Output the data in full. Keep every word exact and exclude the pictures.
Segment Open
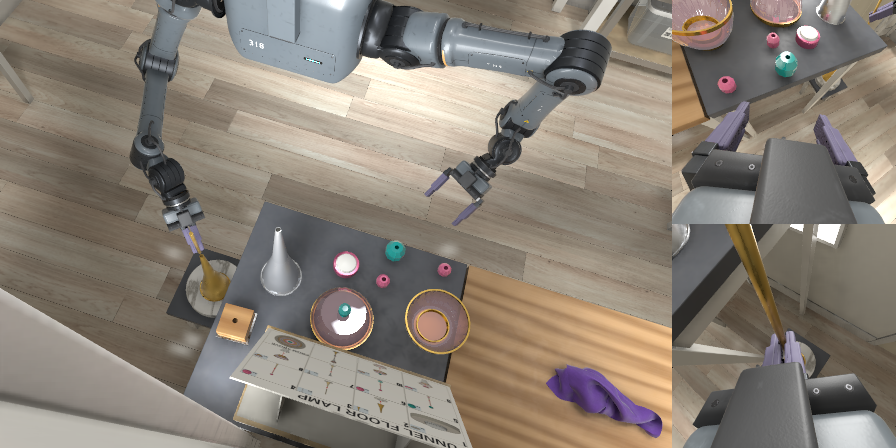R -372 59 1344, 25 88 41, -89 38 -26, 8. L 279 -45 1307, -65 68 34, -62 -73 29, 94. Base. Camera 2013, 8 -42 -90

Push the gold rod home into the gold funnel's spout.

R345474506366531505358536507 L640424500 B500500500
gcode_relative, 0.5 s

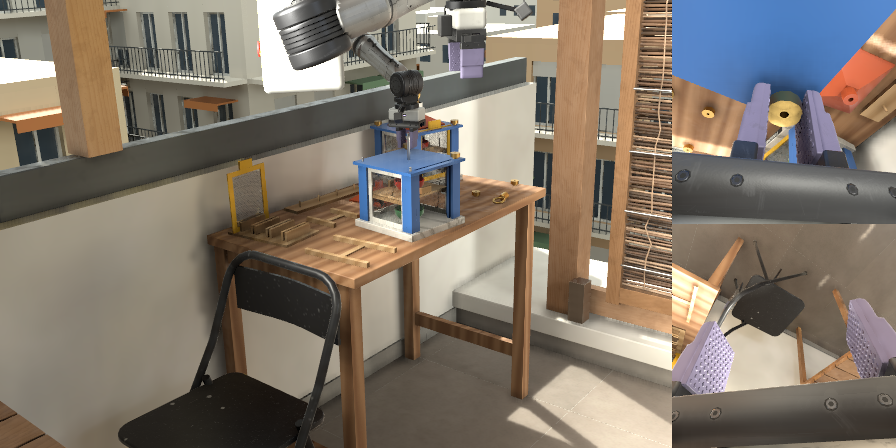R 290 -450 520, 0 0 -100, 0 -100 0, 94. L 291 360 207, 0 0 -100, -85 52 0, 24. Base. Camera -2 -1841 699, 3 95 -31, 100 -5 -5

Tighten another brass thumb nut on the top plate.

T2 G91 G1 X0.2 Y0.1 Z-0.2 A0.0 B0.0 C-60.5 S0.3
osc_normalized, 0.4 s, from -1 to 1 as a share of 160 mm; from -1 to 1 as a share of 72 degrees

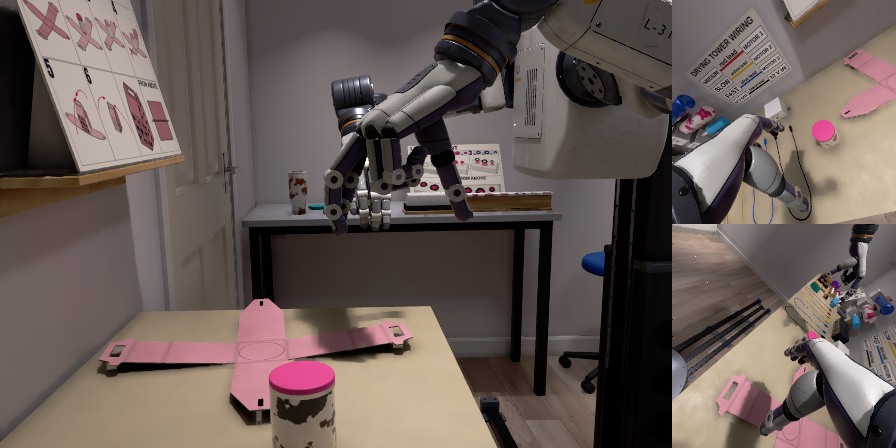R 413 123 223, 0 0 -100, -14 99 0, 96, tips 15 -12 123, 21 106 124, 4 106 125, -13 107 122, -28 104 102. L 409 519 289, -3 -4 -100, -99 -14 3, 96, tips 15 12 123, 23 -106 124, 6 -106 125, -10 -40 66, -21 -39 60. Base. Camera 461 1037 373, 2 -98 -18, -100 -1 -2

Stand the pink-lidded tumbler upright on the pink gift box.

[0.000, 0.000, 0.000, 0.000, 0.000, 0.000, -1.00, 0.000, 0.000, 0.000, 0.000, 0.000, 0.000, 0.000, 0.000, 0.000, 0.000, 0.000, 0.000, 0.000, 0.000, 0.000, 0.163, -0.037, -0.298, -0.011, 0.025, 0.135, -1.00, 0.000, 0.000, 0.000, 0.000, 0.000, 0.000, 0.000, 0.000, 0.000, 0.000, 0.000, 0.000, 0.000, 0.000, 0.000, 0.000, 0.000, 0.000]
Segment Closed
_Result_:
R -372 59 1344, 25 88 41, -89 38 -26, 8. L 279 -45 1307, -65 68 34, -62 -73 29, 94. Base. Camera 2013, 8 -42 -90

Push the gold rod home into the gold funnel's spout.

R345474506366531505358536507 L640424500 B500500500
gcode_relative, 0.5 s

R 290 -450 520, 0 0 -100, 0 -100 0, 94. L 291 360 207, 0 0 -100, -85 52 0, 24. Base. Camera -2 -1841 699, 3 95 -31, 100 -5 -5

Tighten another brass thumb nut on the top plate.

T2 G91 G1 X0.2 Y0.1 Z-0.2 A0.0 B0.0 C-60.5 S0.3
osc_normalized, 0.4 s, from -1 to 1 as a share of 160 mm; from -1 to 1 as a share of 72 degrees

R 413 123 223, 0 0 -100, -14 99 0, 96, tips 15 -12 123, 21 106 124, 4 106 125, -13 107 122, -28 104 102. L 409 519 289, -3 -4 -100, -99 -14 3, 96, tips 15 12 123, 23 -106 124, 6 -106 125, -10 -40 66, -21 -39 60. Base. Camera 461 1037 373, 2 -98 -18, -100 -1 -2

Stand the pink-lidded tumbler upright on the pink gift box.

[0.000, 0.000, 0.000, 0.000, 0.000, 0.000, -1.00, 0.000, 0.000, 0.000, 0.000, 0.000, 0.000, 0.000, 0.000, 0.000, 0.000, 0.000, 0.000, 0.000, 0.000, 0.000, 0.163, -0.037, -0.298, -0.011, 0.025, 0.135, -1.00, 0.000, 0.000, 0.000, 0.000, 0.000, 0.000, 0.000, 0.000, 0.000, 0.000, 0.000, 0.000, 0.000, 0.000, 0.000, 0.000, 0.000, 0.000]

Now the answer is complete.